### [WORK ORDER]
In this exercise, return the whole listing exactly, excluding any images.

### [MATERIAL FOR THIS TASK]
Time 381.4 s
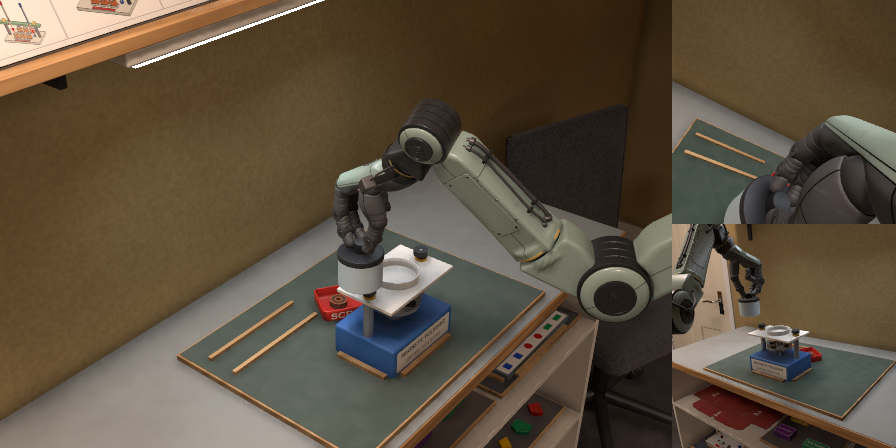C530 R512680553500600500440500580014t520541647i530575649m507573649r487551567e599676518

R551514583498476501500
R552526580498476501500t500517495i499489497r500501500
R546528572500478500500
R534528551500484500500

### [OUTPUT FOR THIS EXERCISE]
Time 381.4 s
C530 R512680553500600500440500580014t520541647i530575649m507573649r487551567e599676518

R551514583498476501500
R552526580498476501500t500517495i499489497r500501500
R546528572500478500500
R534528551500484500500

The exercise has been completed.